Beyond that, the competition has been so fierce that both General Motors and Ford Motor F have had to slow their North American production of electric vehicles due to the inability for domestic demand to sustain itself. Tesla's chief U.S.-based competitor without a legacy auto business is probably Rivian Automotive RIVN. That stock closed at $11.60, down from a high of $179.47 in 2021. Lucid Group, even with huge Saudi investment, closed at $2.42 on Friday, down from a high of $64.86 in 2021. Lucid's founder, Peter Rawlinson, who had been both CEO and CTO at the firm, was forced out of his leadership position this past February.
Tesla Earnings and Fundamentals
For the firm's current, or fiscal first quarter, consensus view is for an adjusted EPS of $0.47 or a GAAP EPS of $0.42 on revenue of $22.98 billion. This would compare to an adjusted earnings print for the year-ago period of $0.45 on $21.3 billion. That would amount to sales growth of 7.65%. Though, by manufacturing vehicles around the globe, Tesla can better avoid the impacts of tariffs better than many other firms in its position.
That said, demand will remain an issue. Thirteen of 13 sell-side analysts that I can find have revised these quarterly estimates lower since the start of the quarter. That said, Tesla is not just a car company. The firm operates an energy storage business as well as a solar panel sales/installation business and its charging station infrastructure business. That last business has also come under physical attack by politically-driven vandals.
Operating and free cash flows have remained strong for the past three quarters. The firm ended the December quarter with a cash stash of $36.563 billion and a total debt load of $13.623 billion. The balance sheet is very, very strong.

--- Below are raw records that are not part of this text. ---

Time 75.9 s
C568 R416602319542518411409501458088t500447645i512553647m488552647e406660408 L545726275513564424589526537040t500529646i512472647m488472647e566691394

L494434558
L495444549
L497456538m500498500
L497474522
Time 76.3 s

My Thoughts on Tesla Stock
Even with the near halving of the firm's market cap, it still trades at something close to 90-times forward earnings and almost nine-times sales. By comparison, Ford Motor trades at 0.2-times sales, GM trades at 0.8-times sales and Rivian trades at 2.4-times sales. The stock remains expensive as it always has been. This never really became an issue until Musk became politically active. Can he revive the business? Maybe.

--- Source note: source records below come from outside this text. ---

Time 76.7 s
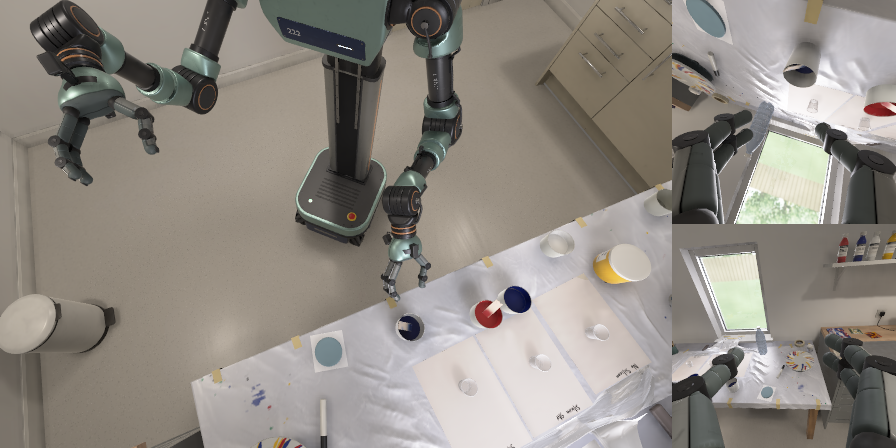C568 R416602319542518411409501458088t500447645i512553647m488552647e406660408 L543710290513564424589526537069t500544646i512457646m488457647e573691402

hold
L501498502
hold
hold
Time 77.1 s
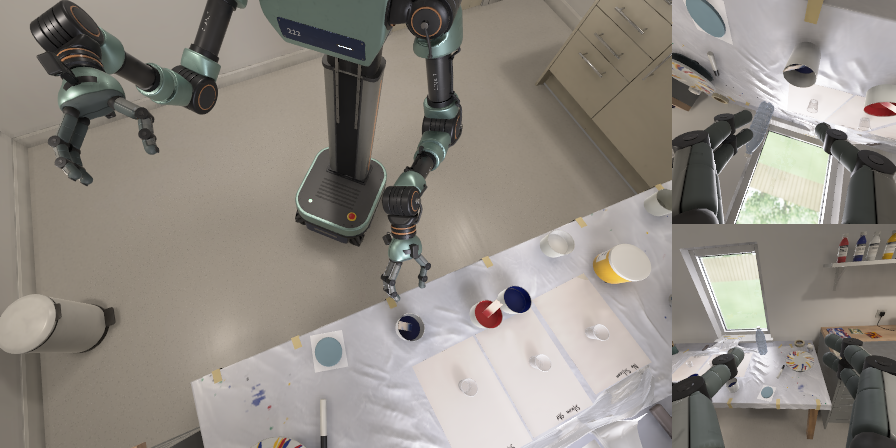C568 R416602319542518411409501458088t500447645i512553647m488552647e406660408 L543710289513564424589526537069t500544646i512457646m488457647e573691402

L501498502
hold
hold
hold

That said, he has probably lost his core customers if not forever, at least for a long time. The people who do not like his politics do not seem like the kind that can see past that. Still, the balance sheet is solid, and if cash flows can stay decisively positive, Tesla may weather this storm. The stock is up huge on Monday. I would not chase this rally, even if interested in picking up some shares of the stock.

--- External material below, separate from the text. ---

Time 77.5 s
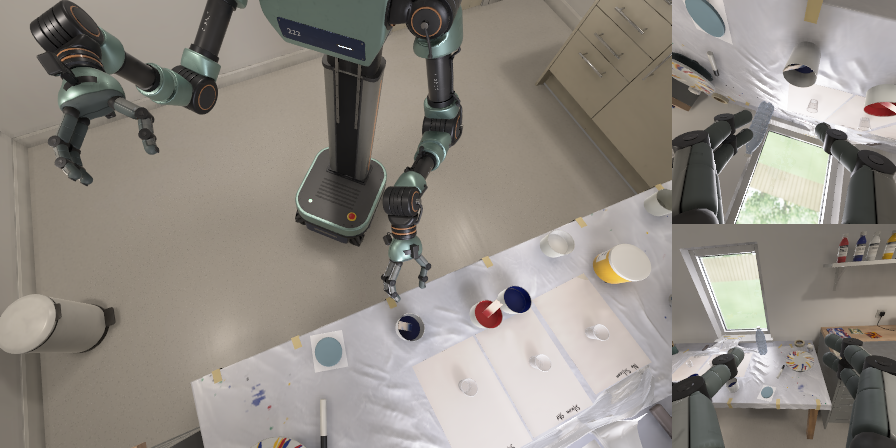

Technically, Tesla has an excellent shot at this point at a serious rally. Readers will see here that the stock found support twice in March close to the 78.6% Fibonacci Retracement level of the entire April 2024 through December 2024 rally. Relative strength has started to improve, while the daily MACD is less dreadful than it was early last week.
Note that the stock has taken its 21-day EMA on Monday morning. That brought on the swing crowd, which exacerbated today's move. The real prize is the 200-day SMA at $284.70. That's the pivot. I would rather try to initiate later this week on a down day or add on momentum above that red line than to chase the stock today and add short of that line. That would feel like a setup for failure to me.
So, for investors, that's the plan. The pivot sets up a potential target of $327. Where would I prefer to initiate? Close to that just-mentioned Fibonacci level. The 200-day line is the next stop on this train, if the train is indeed headed north. Keep in mind that just 2.4% of the float was held short, so if there is a short-squeeze element to this rally, there is a limit to what it can accomplish.
At the time of publication, Guilfoyle had no positions in any securities mentioned.